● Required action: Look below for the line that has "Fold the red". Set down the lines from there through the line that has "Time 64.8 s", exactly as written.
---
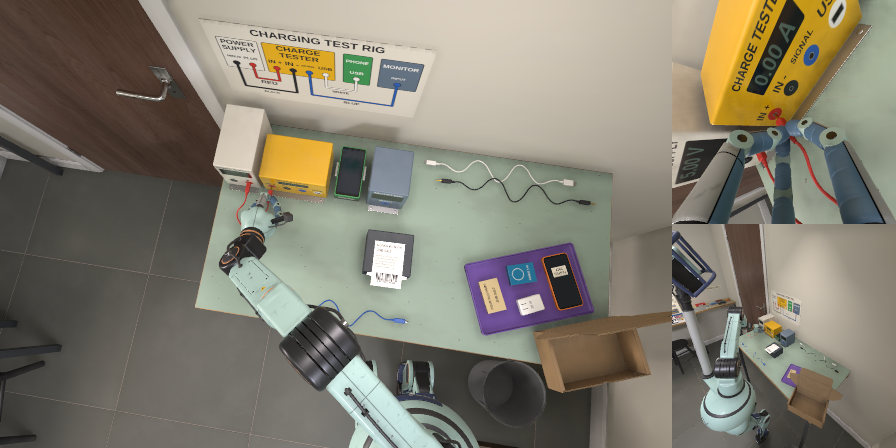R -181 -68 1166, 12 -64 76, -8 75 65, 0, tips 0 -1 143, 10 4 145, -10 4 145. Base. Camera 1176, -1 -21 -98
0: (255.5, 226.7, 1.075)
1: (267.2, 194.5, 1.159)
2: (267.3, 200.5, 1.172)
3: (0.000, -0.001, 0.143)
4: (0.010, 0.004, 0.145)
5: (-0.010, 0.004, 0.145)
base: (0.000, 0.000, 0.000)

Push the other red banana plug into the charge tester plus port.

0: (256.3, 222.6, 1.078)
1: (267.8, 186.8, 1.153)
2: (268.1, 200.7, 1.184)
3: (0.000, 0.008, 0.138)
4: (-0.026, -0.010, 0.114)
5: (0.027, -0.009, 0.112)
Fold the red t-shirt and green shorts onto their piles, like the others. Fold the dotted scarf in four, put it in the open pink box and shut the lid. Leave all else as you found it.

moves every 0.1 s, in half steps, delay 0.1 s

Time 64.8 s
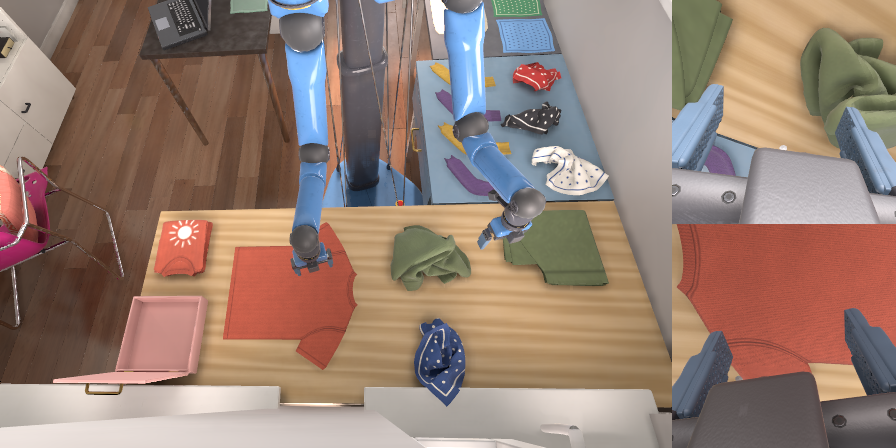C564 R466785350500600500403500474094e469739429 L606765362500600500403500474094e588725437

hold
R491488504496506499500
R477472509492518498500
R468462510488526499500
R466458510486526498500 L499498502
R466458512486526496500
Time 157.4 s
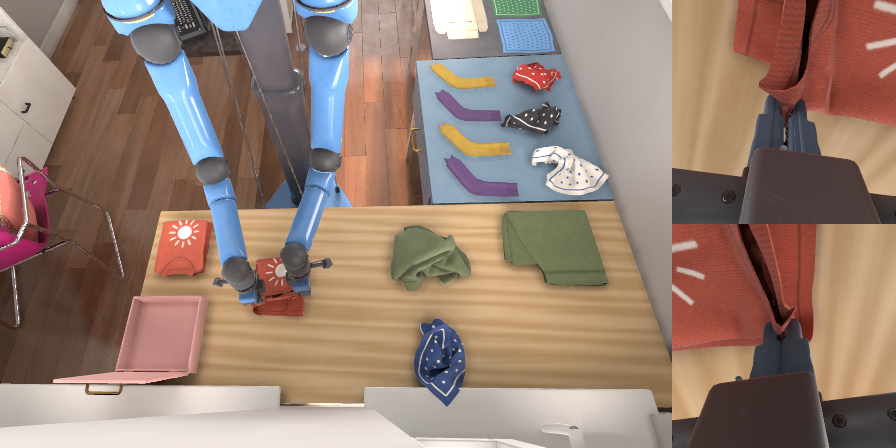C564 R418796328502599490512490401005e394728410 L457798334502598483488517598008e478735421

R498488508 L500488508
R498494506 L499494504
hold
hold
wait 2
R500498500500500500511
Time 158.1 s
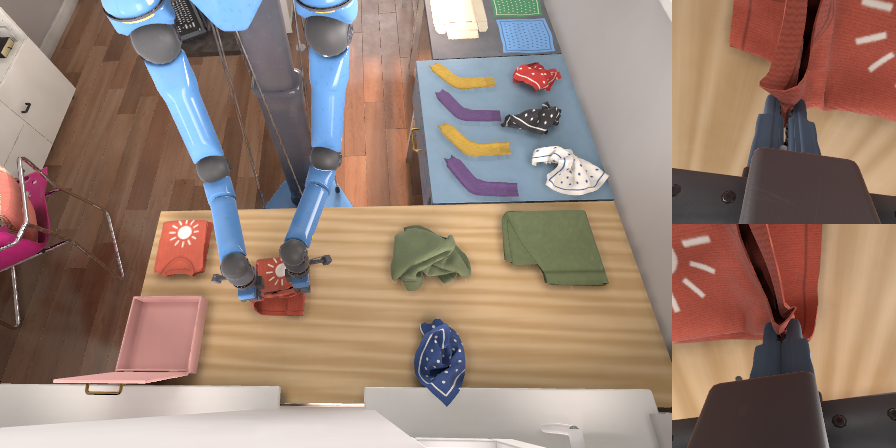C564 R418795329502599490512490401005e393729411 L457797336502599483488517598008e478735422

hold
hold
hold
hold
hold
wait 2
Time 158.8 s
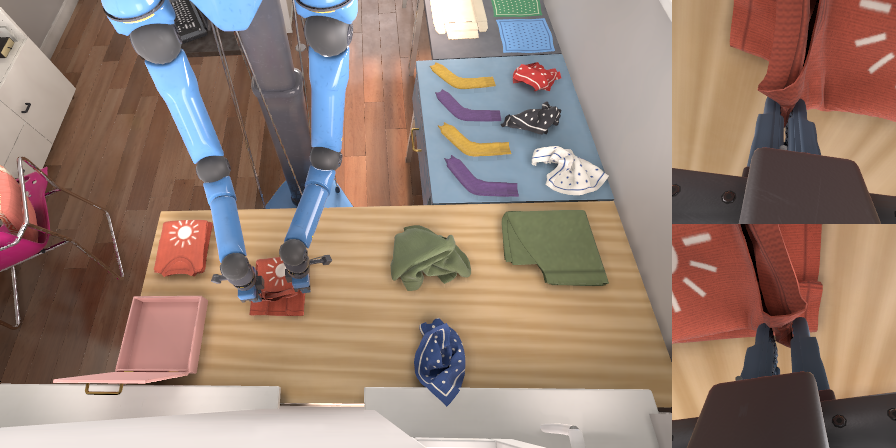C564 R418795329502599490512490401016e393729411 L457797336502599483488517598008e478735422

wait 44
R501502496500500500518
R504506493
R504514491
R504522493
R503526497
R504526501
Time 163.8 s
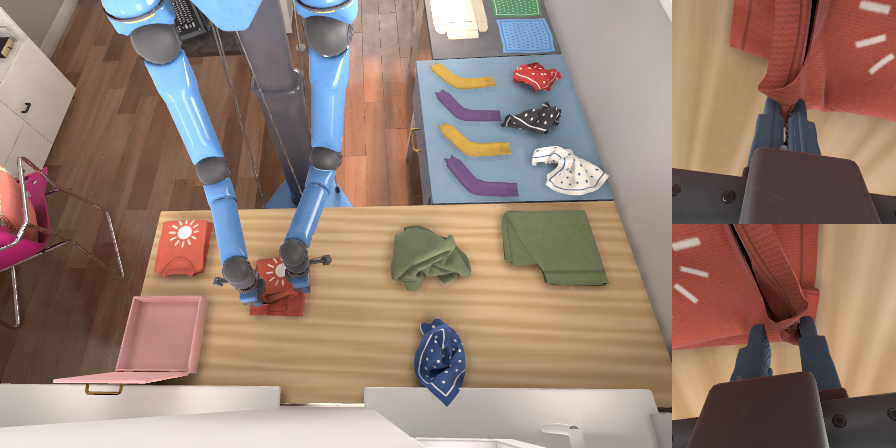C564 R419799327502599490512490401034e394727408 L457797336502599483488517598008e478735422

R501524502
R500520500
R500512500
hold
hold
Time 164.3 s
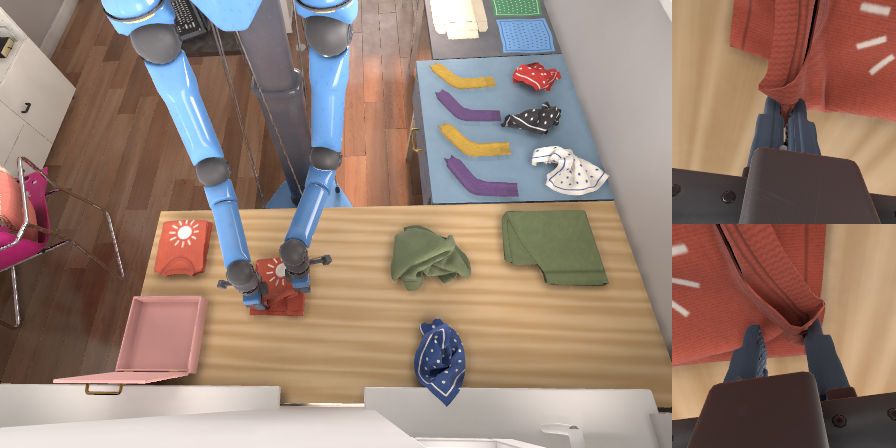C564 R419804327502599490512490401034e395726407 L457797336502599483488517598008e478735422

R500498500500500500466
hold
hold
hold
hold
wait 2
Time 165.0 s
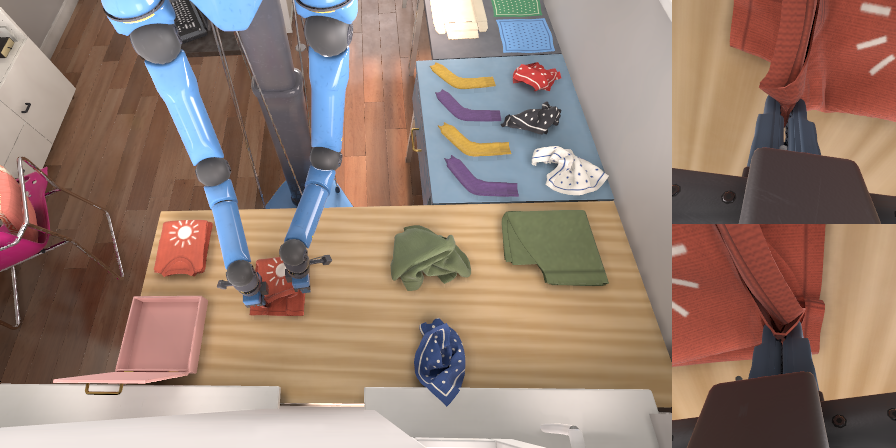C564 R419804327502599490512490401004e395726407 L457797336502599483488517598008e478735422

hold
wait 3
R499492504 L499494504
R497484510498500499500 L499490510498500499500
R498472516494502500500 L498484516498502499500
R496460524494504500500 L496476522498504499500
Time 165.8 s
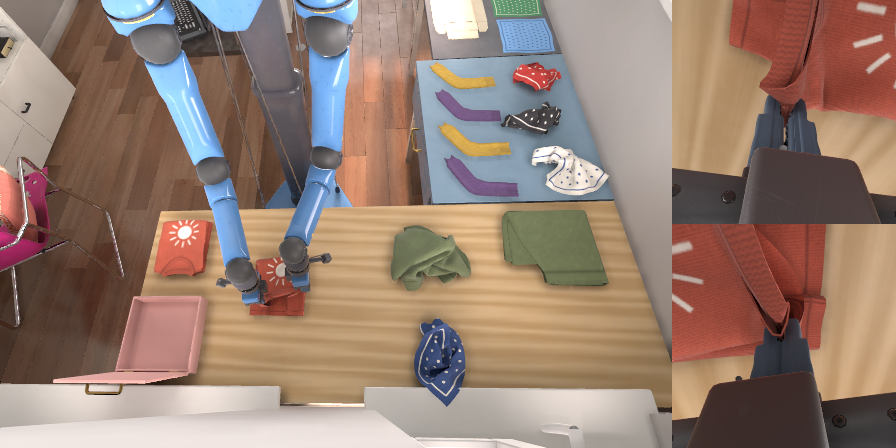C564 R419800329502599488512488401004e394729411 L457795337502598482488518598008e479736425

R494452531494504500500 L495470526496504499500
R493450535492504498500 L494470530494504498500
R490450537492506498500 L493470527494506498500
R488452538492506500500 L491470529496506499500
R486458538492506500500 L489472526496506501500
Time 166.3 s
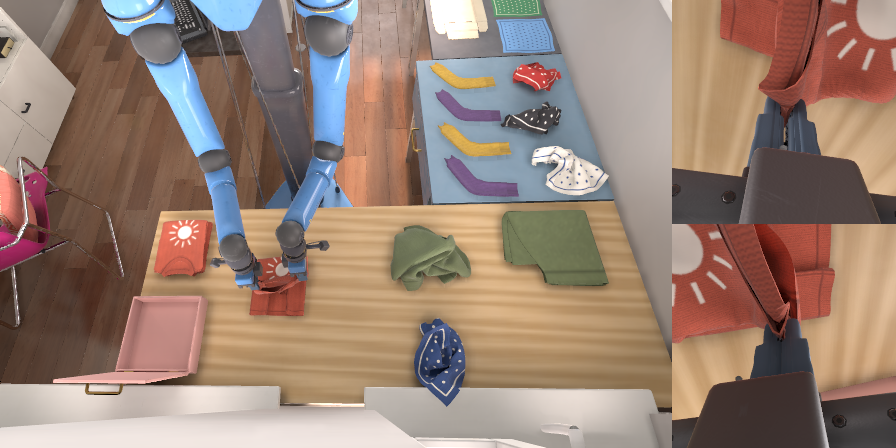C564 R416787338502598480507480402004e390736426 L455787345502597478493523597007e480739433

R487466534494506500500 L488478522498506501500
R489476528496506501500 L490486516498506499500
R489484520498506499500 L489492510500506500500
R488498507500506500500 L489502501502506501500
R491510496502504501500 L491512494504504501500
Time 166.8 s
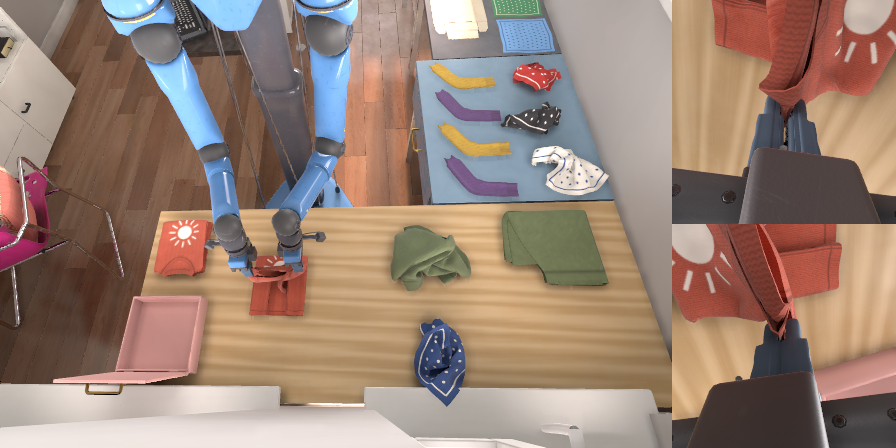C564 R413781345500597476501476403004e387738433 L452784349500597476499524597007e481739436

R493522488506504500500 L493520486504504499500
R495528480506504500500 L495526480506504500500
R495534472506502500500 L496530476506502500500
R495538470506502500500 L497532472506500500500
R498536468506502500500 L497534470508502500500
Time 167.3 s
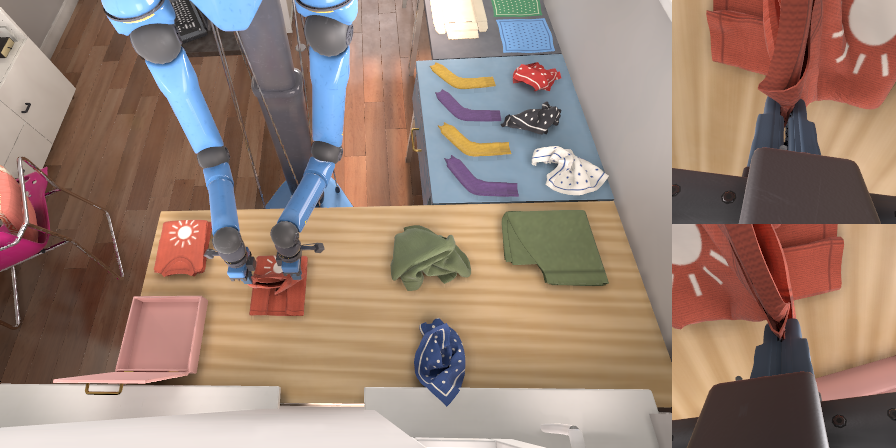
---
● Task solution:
Fold the red t-shirt and green shorts onto their piles, like the others. Fold the dotted scarf in four, put it in the open pink box and shut the lid. Leave all else as you found it.

moves every 0.1 s, in half steps, delay 0.1 s

Time 64.8 s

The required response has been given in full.